Prof. Dr. Martin Büsing: “Unsere Patientin hat sich nach sehr kurzer Bedenkzeit für diese neue Operationstechnik entschieden, obwohl sie wusste, dass wir mit diesem Zugangsweg über die Vagina noch keine Erfahrungen bei einer Magenoperation besitzen. Da wir aber inzwischen reichlich Gallenblasenoperationen in dieser Technik vorgenommen haben, fiel ihr die Entscheidung nicht schwer. Wir danken ihr ausdrücklich für das entgegengebrachte Vertrauen. Die Operation selbst verlief in sehr ruhiger Atmosphäre und wir sind keinerlei Risiken eingegangen. Erfreulicherweise zeigte die sofortige mikroskopische Untersuchung des Operationspräparates keine Bösartigkeit, so dass wir davon ausgehen können, dass eine weitere Therapie nicht erforderlich ist.“
Die Klinik in Recklinghausen beschäftigt sich schwerpunktmäßig mit der speziellenBauchchirurgie und nimmt mittlerweile einen großen Teil der Darmoperationen und Magenoperationen in der Schlüssellochtechnik vor.

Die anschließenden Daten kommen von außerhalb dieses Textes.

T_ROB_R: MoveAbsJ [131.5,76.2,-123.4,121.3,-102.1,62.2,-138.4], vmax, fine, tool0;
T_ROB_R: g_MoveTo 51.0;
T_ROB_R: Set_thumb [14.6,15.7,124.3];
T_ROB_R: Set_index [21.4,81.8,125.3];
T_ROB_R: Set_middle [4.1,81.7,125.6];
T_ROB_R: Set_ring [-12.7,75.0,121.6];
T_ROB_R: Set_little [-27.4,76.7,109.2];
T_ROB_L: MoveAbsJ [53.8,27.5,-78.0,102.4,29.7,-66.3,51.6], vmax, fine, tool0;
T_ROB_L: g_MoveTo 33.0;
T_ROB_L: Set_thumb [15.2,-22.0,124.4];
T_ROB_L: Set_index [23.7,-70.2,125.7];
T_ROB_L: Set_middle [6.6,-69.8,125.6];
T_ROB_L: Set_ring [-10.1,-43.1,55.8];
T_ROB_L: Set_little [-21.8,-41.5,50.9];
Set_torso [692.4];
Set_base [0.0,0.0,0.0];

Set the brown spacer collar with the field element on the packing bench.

Hinzukommt die Übergewichtschirurgie (Adipositaschirurgie), die im großen Umfang (150 pro Jahr) durchgeführt wird. Auch hier stellt das minimal-invasive Vorgehen die Standardtechnik dar.
„Unsere Erfahrungen in der Adipositaschirurgie haben die jetzige Magenoperation (Sleeve-Gastrektomie) erst möglich gemacht. Auch bei Übergewichtigen verkleinern wir den Magen in vielen Fällen und produzieren einen so genannten Schlauchmagen. Bei der jetzigen Operation haben wir unsere Erfahrungen in der Adipositaschirurgie mit unseren Erfahrungen beim transvaginalen Zugang zur Gallenblase kombiniert. Ich glaube, dass hier noch viele weitere Entwicklungen möglich sind.“, so Prof. Dr. Martin Büsing.
Während bei der üblichen Schlüssellochtechnik immerhin 34 Einschnitte und Zugänge in der Bauchdecke erforderlich sind, erfolgt bei der neuen NOTES-Technik der Zugang mit zwei Instrumenten durch das hintere Scheidengewölbe und einen winzigen Einstich zentral im Nabelbereich. In einzelnen Fällen ist ein weiterer kleiner Zugang notwendig. An der Bauchdecke verbleiben keinerlei sichtbare Narben.
An der Operation waren folgende Ärzte beteiligt:
Hr. Prof. Dr. M. Büsing, Chefchirurg: Oberärztin Frau Dr. A. Knapp; Oberarzt Dr. G. Saada; Hr. Prof. Dr. H.-G. Bone, Chefanästhesie.
NOTES ist die Abkürzung für Natural Orifice Translumenal Endoscopic Surgery (auf deutsch etwa: endoskopische Operation durch natürliche Öffnungen). Es handelt sich um eine operativ-endoskopisches Verfahren, das eine Weiterentwicklung der laparoskopischen Chirurgie und der gastroenterologischen Endoskopie darstellt. Bei der Laparoskopie werden mittels kleiner Schnitte Instrumente in den Körper eingeführt, so werden größere Öffnungen vermieden (minimal-invasive-Chirurgie). Die NOTES verändert die Technik dahin, dass die Instrumente durch Mund, After oder Vagina eingeführt werden. Über einen kleinen Einschnitt in Speiseröhre, Magen, Darm oder Vagina kann der Arzt das eigentliche Operationsgebiet, beispielsweise dir Gallenblase erreichen. Nach erfolgter Operation wird der Einschnitt mit Naht oder Klammern wieder verschlossen. Die Technik ist noch experimentell. (modifiziert n. Wikipedia).